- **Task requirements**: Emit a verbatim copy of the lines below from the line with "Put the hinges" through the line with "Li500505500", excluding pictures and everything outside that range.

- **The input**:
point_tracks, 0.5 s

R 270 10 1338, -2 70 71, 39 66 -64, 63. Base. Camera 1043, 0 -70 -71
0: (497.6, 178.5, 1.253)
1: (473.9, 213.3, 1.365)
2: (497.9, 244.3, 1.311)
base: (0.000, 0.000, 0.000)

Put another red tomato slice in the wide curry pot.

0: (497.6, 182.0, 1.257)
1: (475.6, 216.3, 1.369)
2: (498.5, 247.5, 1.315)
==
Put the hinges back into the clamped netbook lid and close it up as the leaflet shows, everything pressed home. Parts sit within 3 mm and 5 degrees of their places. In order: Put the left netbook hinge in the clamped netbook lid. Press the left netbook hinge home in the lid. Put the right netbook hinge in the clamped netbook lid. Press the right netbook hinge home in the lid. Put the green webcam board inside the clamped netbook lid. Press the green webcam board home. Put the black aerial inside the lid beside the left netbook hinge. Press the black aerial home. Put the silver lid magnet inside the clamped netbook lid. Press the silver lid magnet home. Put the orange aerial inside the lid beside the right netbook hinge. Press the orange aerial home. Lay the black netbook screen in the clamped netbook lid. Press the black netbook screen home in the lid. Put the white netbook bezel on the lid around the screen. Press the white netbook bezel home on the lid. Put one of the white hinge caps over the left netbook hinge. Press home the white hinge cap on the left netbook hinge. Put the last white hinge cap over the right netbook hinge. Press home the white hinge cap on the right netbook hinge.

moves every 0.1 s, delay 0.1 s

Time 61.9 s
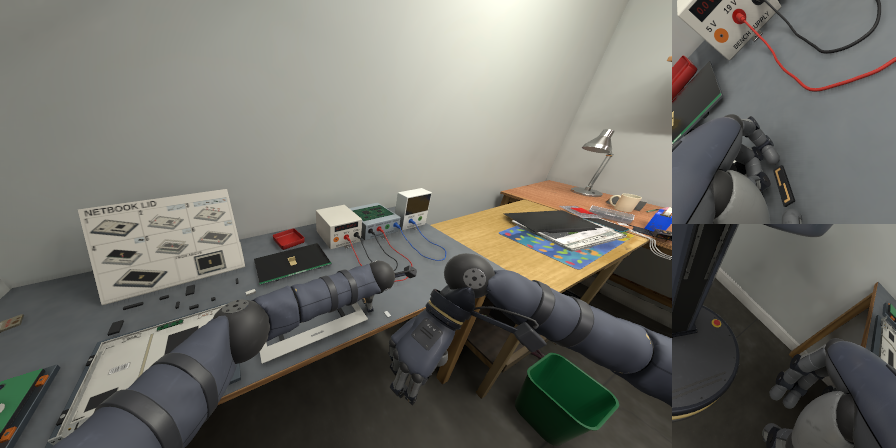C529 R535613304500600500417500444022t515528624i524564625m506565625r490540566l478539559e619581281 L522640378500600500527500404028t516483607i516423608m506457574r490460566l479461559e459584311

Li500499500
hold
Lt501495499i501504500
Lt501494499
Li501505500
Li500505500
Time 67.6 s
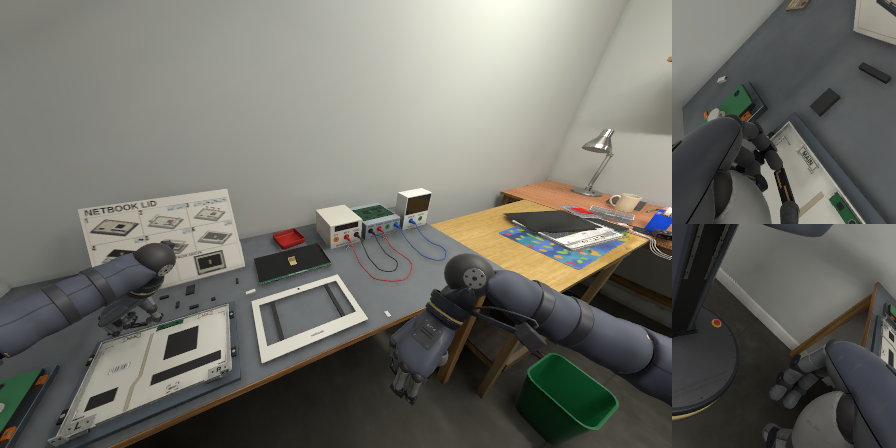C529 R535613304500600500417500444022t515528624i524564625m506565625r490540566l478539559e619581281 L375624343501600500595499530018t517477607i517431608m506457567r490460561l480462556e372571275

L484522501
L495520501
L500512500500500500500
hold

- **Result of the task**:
Put the hinges back into the clamped netbook lid and close it up as the leaflet shows, everything pressed home. Parts sit within 3 mm and 5 degrees of their places. In order: Put the left netbook hinge in the clamped netbook lid. Press the left netbook hinge home in the lid. Put the right netbook hinge in the clamped netbook lid. Press the right netbook hinge home in the lid. Put the green webcam board inside the clamped netbook lid. Press the green webcam board home. Put the black aerial inside the lid beside the left netbook hinge. Press the black aerial home. Put the silver lid magnet inside the clamped netbook lid. Press the silver lid magnet home. Put the orange aerial inside the lid beside the right netbook hinge. Press the orange aerial home. Lay the black netbook screen in the clamped netbook lid. Press the black netbook screen home in the lid. Put the white netbook bezel on the lid around the screen. Press the white netbook bezel home on the lid. Put one of the white hinge caps over the left netbook hinge. Press home the white hinge cap on the left netbook hinge. Put the last white hinge cap over the right netbook hinge. Press home the white hinge cap on the right netbook hinge.

moves every 0.1 s, delay 0.1 s

Time 61.9 s
C529 R535613304500600500417500444022t515528624i524564625m506565625r490540566l478539559e619581281 L522640378500600500527500404028t516483607i516423608m506457574r490460566l479461559e459584311

Li500499500
hold
Lt501495499i501504500
Lt501494499
Li501505500
Li500505500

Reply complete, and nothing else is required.